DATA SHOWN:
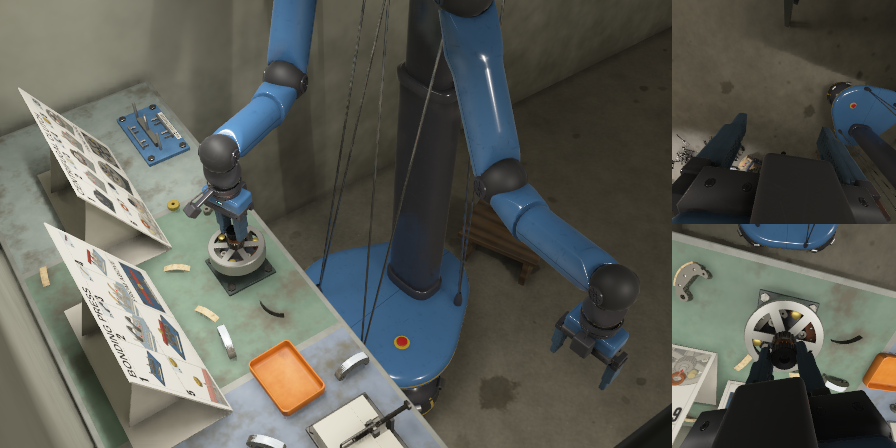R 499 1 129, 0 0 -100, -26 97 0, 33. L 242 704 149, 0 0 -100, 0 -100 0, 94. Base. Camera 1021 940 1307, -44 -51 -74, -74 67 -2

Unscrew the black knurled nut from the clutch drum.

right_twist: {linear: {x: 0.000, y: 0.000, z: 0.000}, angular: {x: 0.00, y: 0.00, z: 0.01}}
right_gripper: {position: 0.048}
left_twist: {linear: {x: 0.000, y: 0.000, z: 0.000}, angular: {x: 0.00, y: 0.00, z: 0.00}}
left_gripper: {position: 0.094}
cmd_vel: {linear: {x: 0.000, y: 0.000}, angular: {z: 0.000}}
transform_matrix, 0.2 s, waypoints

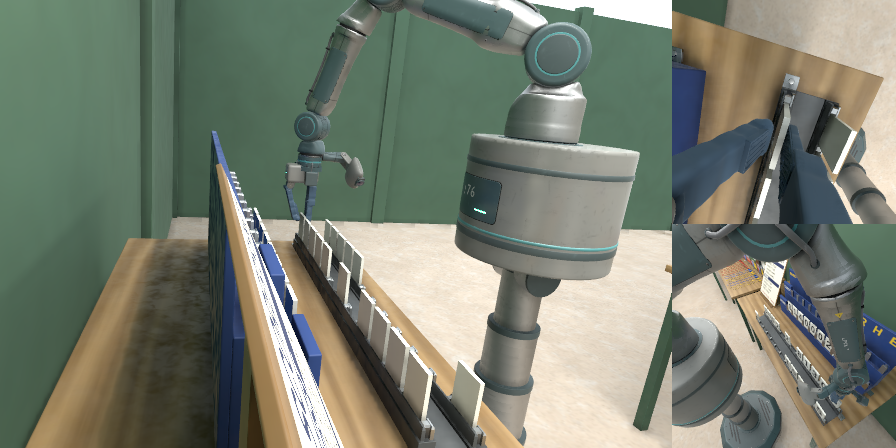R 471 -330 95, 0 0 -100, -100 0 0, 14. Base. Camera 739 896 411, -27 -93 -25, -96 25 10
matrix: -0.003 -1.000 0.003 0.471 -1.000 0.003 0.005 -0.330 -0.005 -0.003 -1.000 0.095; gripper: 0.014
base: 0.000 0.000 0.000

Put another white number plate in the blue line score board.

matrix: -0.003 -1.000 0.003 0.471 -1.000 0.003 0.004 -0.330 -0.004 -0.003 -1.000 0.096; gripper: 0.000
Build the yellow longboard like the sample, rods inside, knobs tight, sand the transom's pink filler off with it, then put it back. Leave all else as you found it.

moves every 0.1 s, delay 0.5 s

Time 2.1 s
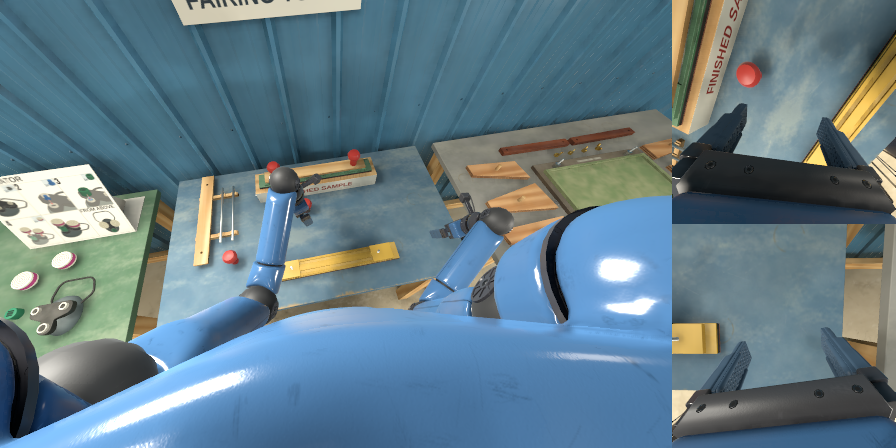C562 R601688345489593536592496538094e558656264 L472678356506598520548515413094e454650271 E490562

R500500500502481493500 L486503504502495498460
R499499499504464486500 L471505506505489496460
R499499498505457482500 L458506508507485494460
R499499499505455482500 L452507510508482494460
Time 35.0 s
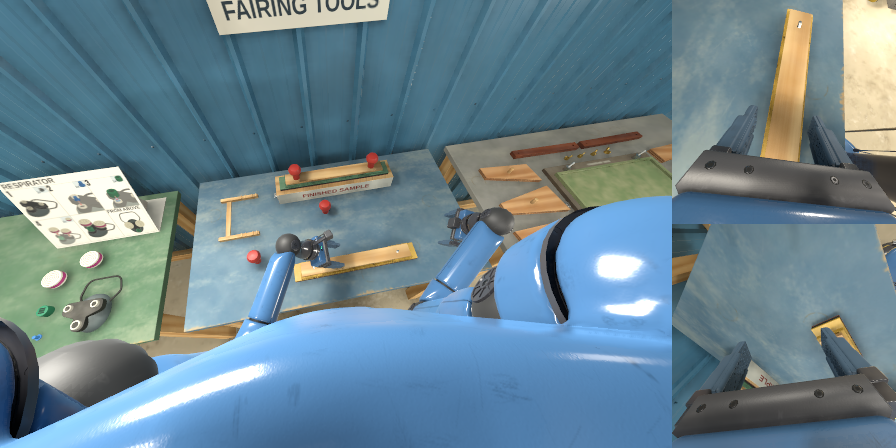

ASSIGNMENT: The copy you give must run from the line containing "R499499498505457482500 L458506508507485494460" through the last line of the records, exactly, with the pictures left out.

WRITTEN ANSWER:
R499499498505457482500 L458506508507485494460
R499499499505455482500 L452507510508482494460
Time 35.0 s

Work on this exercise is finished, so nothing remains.